School of Mathematics and Statistics

 

Project Number: 2019-9

Project Leader: Rachael Tappenden

Host Department: School of Mathematics and Statistics

Project Title: Algorithms for Data Science Applications

Project outline: Optimisation plays a crucial role in many modern, real-world applications, and its study is ever more important in this data science era. At the heart of many data science problems lies empirical risk minimisation (ERM), where the goal is to determine the underlying input given some (possibly noisy) output data. Mathematically, ERM can be posed as an optimization problem involving the sum of a `data fidelity' term (a term that attempts to match the solution to the input data), plus a regularization term that captures prior knowledge about the solution (such as known structural properties of the problem and/or solution). It is a general problem formulation, in the sense that a plethora of particular data science/machine learning problems fit the ERM framework. For example, compressed sensing (where the 1-norm is used to enforce sparsity in the solution); binary logistic regression (where the goal is to classify data points into distinct groups); group lasso (which is a variant of compressed sensing that has applications in genetics). It is inherently challenging to devise algorithms for such problems due to (1) the generality of the objective formulation, and (2) the very high dimensionality of the problem data. Reliable algorithms for such problems are highly sought after.

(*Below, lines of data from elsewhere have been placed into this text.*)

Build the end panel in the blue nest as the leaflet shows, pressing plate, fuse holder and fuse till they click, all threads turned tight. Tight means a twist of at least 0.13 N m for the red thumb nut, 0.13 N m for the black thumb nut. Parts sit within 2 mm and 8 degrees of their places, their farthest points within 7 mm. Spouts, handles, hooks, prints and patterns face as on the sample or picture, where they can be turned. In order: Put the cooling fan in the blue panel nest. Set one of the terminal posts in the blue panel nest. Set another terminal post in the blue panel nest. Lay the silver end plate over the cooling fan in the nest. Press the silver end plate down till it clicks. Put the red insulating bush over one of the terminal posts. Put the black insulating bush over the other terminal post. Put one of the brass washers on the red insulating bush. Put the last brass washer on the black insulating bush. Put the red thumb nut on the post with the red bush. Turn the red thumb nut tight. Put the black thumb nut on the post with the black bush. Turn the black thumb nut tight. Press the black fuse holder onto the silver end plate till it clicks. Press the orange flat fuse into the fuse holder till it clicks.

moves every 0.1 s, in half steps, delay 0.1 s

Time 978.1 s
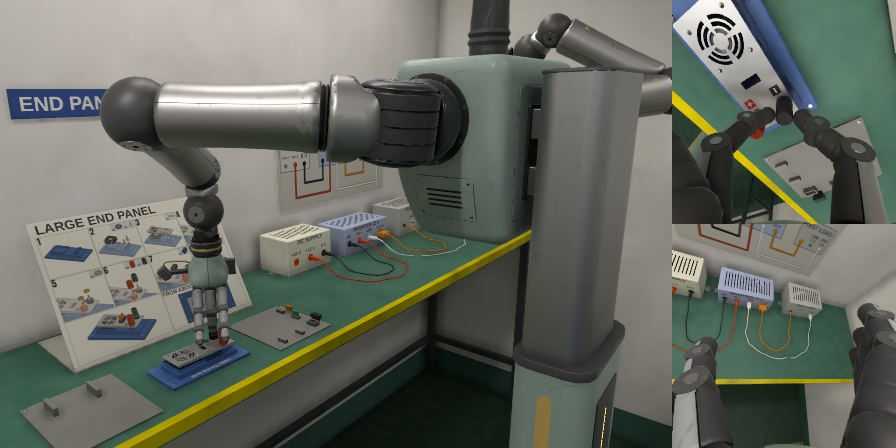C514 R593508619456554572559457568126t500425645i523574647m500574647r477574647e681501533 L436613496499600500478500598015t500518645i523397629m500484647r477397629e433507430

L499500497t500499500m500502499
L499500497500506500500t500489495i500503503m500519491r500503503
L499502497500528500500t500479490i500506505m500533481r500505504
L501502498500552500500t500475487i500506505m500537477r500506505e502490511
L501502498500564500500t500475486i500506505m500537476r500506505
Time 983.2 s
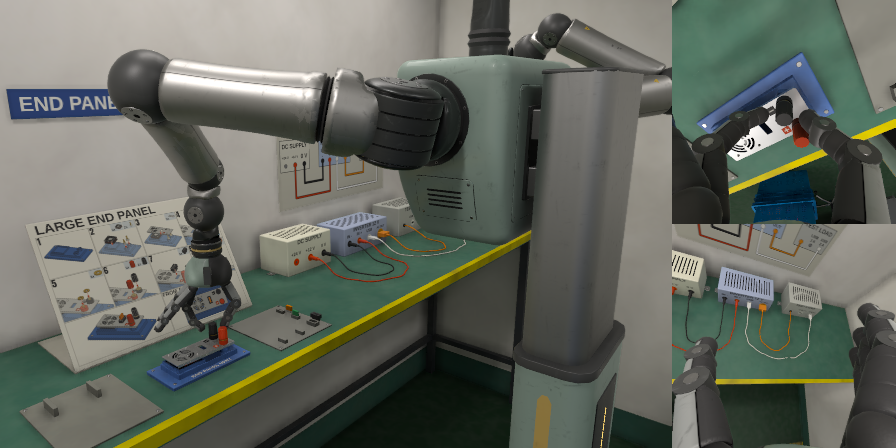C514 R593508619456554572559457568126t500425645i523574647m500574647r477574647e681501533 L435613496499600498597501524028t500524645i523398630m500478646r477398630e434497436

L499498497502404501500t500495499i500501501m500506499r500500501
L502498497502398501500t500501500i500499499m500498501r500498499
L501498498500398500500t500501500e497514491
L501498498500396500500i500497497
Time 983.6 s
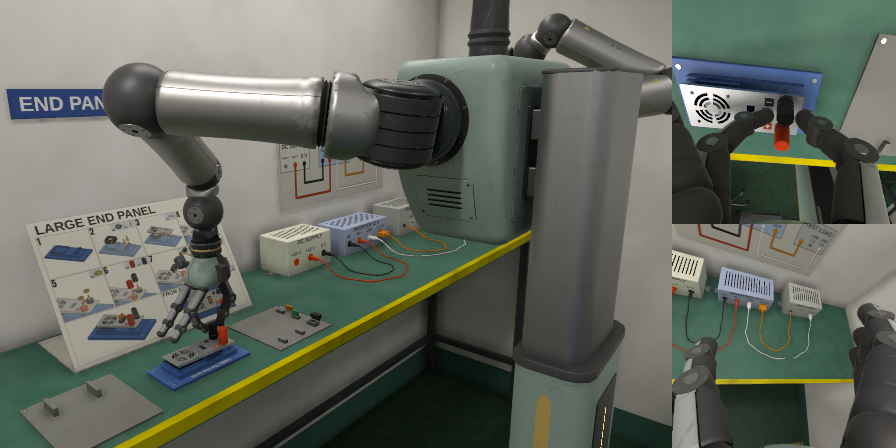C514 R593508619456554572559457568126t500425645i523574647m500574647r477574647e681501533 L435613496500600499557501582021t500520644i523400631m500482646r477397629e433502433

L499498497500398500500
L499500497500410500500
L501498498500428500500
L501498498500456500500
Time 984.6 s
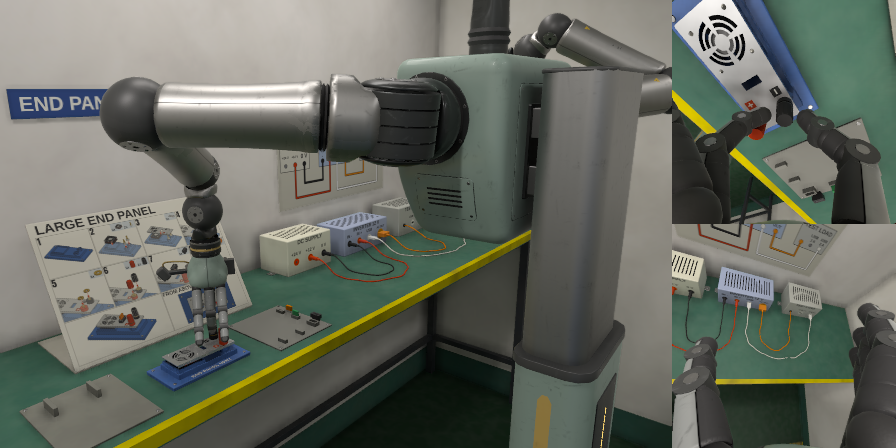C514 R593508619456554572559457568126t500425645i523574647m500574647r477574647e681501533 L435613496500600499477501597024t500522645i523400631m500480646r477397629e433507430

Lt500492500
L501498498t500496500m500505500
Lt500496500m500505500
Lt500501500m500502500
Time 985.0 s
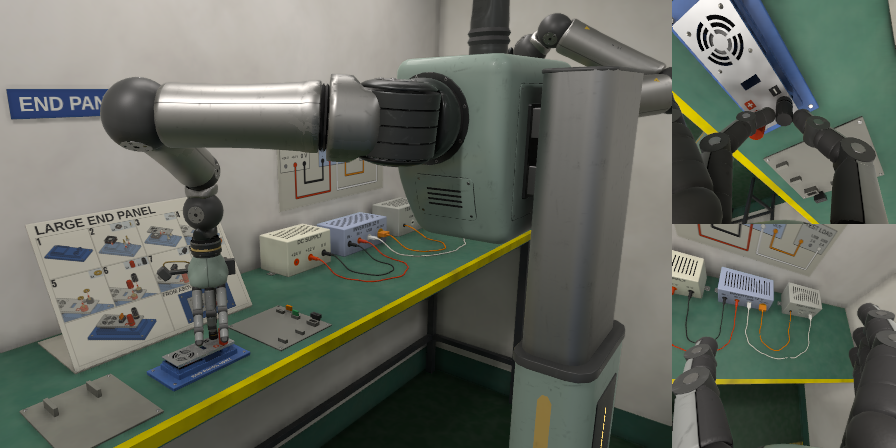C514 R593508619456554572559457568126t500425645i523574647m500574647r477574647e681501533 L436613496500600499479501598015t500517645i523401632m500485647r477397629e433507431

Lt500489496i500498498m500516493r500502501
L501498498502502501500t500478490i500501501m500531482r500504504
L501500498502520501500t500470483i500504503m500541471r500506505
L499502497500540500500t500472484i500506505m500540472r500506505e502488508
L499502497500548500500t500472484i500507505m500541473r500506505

This project will study efficient algorithms for solving very large-scale ERM problems. Both theoretical and practical aspects of existing algorithms will be considered. We will investigate questions such as: `Do the algorithms have theoretical convergence guarantees?' `What is their rate of convergence (i.e., how fast do they find the solution)?' `Do they work well in practice on real-world data?' We will also consider potential drawbacks of existing algorithms for ERM and will use this to help guide us in the development of new, fast, efficient, and reliable algorithms, for data science applications.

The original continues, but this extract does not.